Exercise effectiveness on glycemic control has been associated with exercise adherence and exercise dose, and more complex phenomena such as single nucleotide polymorphisms, glucose- and lipid-lowering drugs, endocrine regulation, and prior glycemic control. This seminar will summarize these contributing factors and introduce a new concept of beta-cell glucotoxicity as a potential source of variability in exercise effectiveness in individuals with type 2 diabetes.

The inter-individual variability in the therapeutic effect of exercise on blood glucose control must not be overlooked, and future work is required to explain the sources of this variability. In the face of the ever-growing problem of type 2 diabetes and its vast impact on socioeconomics, quality of life, and mortality, it is essential that strategies are developed to maximize the optimal therapeutic benefit of exercise in all individuals, including those who would otherwise be a non-responder to traditional physical activity recommendations.

 

Paul J. Fadel
Date
June 16, 2016 15:20
Speaker
Paul J. Fadel   CV
Affiliation
University of Texas, USA
Title
Vascular consequences of physical inactivity
Abstract

Epidemiological data clearly indicate that physical inactivity and a sedentary lifestyle promotes the development of cardiovascular diseases. However, despite the known cardiovascular risk of being inactive, few studies have experimentally investigated the vascular consequences of reduced daily physical activity in humans. Indeed, previous human studies examining the vascular consequences of physical inactivity are limited and have mainly used complete removal of physical activity via bed rest or limb immobilization; extreme models of inactivity that most individuals do not experience in their daily lives. Thus, we have adopted an experimental model to examine the vascular effects of inactivity by transitioning individuals from high to low levels of ambulatory activity by eliminating any structured exercise and reducing daily step count to <5,000 steps/day. We also have begun to examine the impact of prolonged sitting on micro- and macro-vascular reactivity. The focus of the presentation will be on these recent studies identifying the early and robust deleterious impact of reduced daily activity and prolonged sitting time on vascular function.

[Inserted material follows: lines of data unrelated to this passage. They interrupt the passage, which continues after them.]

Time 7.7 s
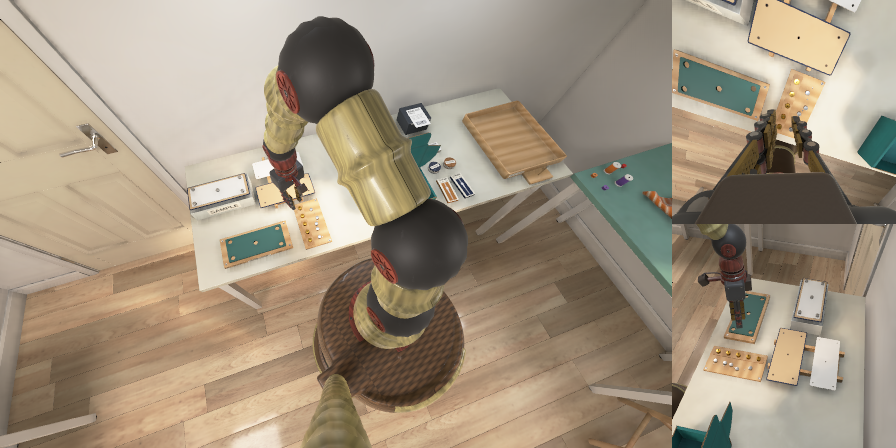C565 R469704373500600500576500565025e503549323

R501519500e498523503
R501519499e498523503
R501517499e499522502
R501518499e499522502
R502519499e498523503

Key words: sitting, flow mediated dilation, endothelial function, insulin resistance, microvascular reactivity

 

Ajay Chawla
Date
June 16, 2016 16:20
Speaker
Ajay Chawla   CV
Affiliation
University of California, San Francisco, USA
Title
Innate immune regulation of metabolism
Abstract

In all endotherms (warm blooded animals), the maintenance of core body temperature is essential to ensure that cellular and physiological functions operate normally under conditions of environmental challenge. In mammals, two types of programs support thermal homeostasis in cold environments: acute adaptations and acclimatization. Although programs of acclimatization are well documented across species and are of great interest to evolutionary biologists, their mechanisms, with a few exceptions (such as changes in skin pigmentation in response to sunlight or increase in oxygen carrying capacity after living at high altitudes), are largely unknown

Through our work, we have identified the mechanisms for prolonged adaptation and acclimatization to environmental cold. Unlike the acute adaptations that are initiated by the sympathetic nervous system, acclimatization to environmental cold is orchestrated by type 2 immune cells (ILC2s, eosinophils, and alternatively activated macrophages) and signals (IL-33, IL-4 and -13), which sequentially regulate the expansion, commitment, and differentiation of adipocyte precursors into beige adipocytes. Our identification of the immune system as the primary thermogenic circuit controlling the cold acclimatization process is consistent with a recent proposal that type 2 immunity coevolved as a defensive strategy against noxious environmental stimuli, of which cold might be one. These and other new findings will be presented at the meeting.